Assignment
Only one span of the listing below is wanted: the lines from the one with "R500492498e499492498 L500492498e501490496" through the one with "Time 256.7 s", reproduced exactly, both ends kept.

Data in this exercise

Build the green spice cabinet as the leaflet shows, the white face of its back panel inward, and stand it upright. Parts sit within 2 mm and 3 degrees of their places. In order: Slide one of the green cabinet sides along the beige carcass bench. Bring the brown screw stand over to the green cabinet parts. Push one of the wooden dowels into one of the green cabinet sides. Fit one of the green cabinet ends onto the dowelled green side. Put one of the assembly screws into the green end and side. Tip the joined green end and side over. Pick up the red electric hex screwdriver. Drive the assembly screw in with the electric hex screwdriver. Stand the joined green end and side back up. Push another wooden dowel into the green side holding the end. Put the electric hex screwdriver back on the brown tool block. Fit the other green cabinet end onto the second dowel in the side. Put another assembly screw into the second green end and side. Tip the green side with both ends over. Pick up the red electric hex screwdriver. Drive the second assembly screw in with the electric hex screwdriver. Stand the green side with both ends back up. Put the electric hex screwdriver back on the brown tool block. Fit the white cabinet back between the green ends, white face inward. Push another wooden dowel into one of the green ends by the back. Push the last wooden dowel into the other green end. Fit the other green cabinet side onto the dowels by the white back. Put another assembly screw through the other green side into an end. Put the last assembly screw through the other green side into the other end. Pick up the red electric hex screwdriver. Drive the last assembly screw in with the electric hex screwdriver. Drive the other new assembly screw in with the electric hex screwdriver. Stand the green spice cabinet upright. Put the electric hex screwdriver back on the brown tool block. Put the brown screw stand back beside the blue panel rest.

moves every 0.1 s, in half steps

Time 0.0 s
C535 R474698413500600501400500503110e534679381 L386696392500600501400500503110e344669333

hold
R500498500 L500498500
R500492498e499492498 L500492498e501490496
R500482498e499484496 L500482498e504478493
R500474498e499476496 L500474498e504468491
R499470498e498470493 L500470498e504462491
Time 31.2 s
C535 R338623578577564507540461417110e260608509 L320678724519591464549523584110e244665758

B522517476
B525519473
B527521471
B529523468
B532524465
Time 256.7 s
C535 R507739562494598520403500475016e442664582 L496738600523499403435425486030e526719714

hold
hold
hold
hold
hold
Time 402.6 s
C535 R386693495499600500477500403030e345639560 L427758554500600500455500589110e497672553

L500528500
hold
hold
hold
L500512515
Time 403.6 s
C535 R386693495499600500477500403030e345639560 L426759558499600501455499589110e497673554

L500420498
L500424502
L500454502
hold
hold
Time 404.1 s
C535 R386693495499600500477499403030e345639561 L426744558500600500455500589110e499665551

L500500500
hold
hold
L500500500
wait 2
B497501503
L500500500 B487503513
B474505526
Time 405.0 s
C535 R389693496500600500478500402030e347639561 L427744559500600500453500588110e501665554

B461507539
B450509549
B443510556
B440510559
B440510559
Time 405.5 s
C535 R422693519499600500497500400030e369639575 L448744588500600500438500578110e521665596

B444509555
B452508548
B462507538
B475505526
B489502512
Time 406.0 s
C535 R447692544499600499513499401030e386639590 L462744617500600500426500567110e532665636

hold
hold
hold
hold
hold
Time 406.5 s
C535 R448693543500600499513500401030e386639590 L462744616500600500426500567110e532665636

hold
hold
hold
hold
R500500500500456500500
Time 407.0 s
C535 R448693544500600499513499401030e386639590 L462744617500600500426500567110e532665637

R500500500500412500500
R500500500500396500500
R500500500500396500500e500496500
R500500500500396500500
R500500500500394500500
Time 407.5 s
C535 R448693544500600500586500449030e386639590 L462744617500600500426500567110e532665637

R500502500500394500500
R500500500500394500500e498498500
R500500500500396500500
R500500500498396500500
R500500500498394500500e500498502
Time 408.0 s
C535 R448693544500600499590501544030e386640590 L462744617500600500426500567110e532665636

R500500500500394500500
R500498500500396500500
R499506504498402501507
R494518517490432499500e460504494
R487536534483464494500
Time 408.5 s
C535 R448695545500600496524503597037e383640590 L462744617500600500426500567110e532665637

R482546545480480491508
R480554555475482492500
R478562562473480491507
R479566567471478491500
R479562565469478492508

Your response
R500492498e499492498 L500492498e501490496
R500482498e499484496 L500482498e504478493
R500474498e499476496 L500474498e504468491
R499470498e498470493 L500470498e504462491
Time 31.2 s
C535 R338623578577564507540461417110e260608509 L320678724519591464549523584110e244665758

B522517476
B525519473
B527521471
B529523468
B532524465
Time 256.7 s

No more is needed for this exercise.